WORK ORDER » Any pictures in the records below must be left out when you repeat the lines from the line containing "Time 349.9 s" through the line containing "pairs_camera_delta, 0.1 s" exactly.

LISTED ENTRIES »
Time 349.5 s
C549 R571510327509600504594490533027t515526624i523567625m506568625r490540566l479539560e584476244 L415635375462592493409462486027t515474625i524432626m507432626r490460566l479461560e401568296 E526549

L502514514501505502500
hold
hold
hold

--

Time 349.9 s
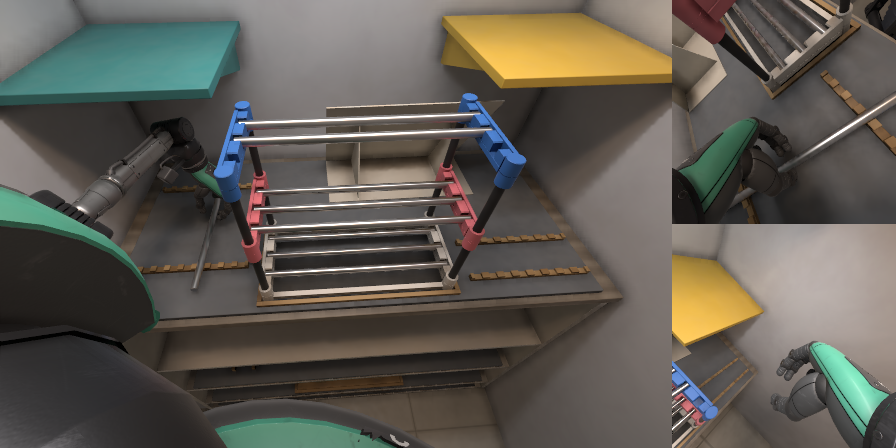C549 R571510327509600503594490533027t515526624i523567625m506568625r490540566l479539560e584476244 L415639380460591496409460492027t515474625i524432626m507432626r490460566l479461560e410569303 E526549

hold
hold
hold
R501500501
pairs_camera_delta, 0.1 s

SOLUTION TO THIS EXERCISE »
Time 349.9 s
C549 R571510327509600503594490533027t515526624i523567625m506568625r490540566l479539560e584476244 L415639380460591496409460492027t515474625i524432626m507432626r490460566l479461560e410569303 E526549

hold
hold
hold
R501500501
pairs_camera_delta, 0.1 s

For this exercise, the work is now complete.